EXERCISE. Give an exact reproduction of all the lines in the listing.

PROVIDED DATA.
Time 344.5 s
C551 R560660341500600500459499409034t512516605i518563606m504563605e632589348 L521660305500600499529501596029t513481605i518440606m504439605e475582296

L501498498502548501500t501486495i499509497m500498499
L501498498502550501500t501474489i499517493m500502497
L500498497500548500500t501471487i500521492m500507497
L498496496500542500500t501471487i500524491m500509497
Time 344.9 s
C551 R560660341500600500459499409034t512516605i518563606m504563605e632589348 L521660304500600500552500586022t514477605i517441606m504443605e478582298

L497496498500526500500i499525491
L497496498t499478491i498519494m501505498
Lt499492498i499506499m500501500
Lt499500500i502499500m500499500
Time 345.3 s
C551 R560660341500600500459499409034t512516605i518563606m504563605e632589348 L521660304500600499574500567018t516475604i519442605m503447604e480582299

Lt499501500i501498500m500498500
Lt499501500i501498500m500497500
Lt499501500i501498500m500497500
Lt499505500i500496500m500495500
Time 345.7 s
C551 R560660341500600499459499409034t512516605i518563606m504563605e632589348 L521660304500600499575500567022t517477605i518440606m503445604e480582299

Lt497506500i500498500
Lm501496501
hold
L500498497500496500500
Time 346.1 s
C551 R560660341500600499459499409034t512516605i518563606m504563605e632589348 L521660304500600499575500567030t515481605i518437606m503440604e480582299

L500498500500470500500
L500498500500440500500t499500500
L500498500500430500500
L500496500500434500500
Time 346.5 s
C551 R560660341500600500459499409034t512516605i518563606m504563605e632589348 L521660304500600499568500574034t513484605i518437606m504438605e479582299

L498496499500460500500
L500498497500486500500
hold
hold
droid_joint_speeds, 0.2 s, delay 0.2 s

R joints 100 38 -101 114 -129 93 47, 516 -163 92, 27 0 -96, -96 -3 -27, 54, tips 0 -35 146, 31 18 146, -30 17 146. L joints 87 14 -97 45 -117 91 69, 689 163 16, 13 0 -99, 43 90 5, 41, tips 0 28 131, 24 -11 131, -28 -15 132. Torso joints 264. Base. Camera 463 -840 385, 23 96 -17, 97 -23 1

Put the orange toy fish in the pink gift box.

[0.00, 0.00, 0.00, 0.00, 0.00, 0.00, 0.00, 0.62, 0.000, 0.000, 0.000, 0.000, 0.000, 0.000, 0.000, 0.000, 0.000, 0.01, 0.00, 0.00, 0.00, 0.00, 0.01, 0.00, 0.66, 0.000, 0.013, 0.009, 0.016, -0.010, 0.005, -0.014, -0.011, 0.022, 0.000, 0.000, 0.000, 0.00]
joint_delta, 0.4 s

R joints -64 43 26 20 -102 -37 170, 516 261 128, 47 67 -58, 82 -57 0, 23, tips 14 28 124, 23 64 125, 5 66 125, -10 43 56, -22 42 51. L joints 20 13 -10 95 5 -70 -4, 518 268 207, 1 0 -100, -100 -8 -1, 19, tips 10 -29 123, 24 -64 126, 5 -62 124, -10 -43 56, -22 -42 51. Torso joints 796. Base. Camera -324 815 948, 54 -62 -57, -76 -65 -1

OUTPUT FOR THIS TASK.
Time 344.5 s
C551 R560660341500600500459499409034t512516605i518563606m504563605e632589348 L521660305500600499529501596029t513481605i518440606m504439605e475582296

L501498498502548501500t501486495i499509497m500498499
L501498498502550501500t501474489i499517493m500502497
L500498497500548500500t501471487i500521492m500507497
L498496496500542500500t501471487i500524491m500509497
Time 344.9 s
C551 R560660341500600500459499409034t512516605i518563606m504563605e632589348 L521660304500600500552500586022t514477605i517441606m504443605e478582298

L497496498500526500500i499525491
L497496498t499478491i498519494m501505498
Lt499492498i499506499m500501500
Lt499500500i502499500m500499500
Time 345.3 s
C551 R560660341500600500459499409034t512516605i518563606m504563605e632589348 L521660304500600499574500567018t516475604i519442605m503447604e480582299

Lt499501500i501498500m500498500
Lt499501500i501498500m500497500
Lt499501500i501498500m500497500
Lt499505500i500496500m500495500
Time 345.7 s
C551 R560660341500600499459499409034t512516605i518563606m504563605e632589348 L521660304500600499575500567022t517477605i518440606m503445604e480582299

Lt497506500i500498500
Lm501496501
hold
L500498497500496500500
Time 346.1 s
C551 R560660341500600499459499409034t512516605i518563606m504563605e632589348 L521660304500600499575500567030t515481605i518437606m503440604e480582299

L500498500500470500500
L500498500500440500500t499500500
L500498500500430500500
L500496500500434500500
Time 346.5 s
C551 R560660341500600500459499409034t512516605i518563606m504563605e632589348 L521660304500600499568500574034t513484605i518437606m504438605e479582299

L498496499500460500500
L500498497500486500500
hold
hold
droid_joint_speeds, 0.2 s, delay 0.2 s

R joints 100 38 -101 114 -129 93 47, 516 -163 92, 27 0 -96, -96 -3 -27, 54, tips 0 -35 146, 31 18 146, -30 17 146. L joints 87 14 -97 45 -117 91 69, 689 163 16, 13 0 -99, 43 90 5, 41, tips 0 28 131, 24 -11 131, -28 -15 132. Torso joints 264. Base. Camera 463 -840 385, 23 96 -17, 97 -23 1

Put the orange toy fish in the pink gift box.

[0.00, 0.00, 0.00, 0.00, 0.00, 0.00, 0.00, 0.62, 0.000, 0.000, 0.000, 0.000, 0.000, 0.000, 0.000, 0.000, 0.000, 0.01, 0.00, 0.00, 0.00, 0.00, 0.01, 0.00, 0.66, 0.000, 0.013, 0.009, 0.016, -0.010, 0.005, -0.014, -0.011, 0.022, 0.000, 0.000, 0.000, 0.00]
joint_delta, 0.4 s

R joints -64 43 26 20 -102 -37 170, 516 261 128, 47 67 -58, 82 -57 0, 23, tips 14 28 124, 23 64 125, 5 66 125, -10 43 56, -22 42 51. L joints 20 13 -10 95 5 -70 -4, 518 268 207, 1 0 -100, -100 -8 -1, 19, tips 10 -29 123, 24 -64 126, 5 -62 124, -10 -43 56, -22 -42 51. Torso joints 796. Base. Camera -324 815 948, 54 -62 -57, -76 -65 -1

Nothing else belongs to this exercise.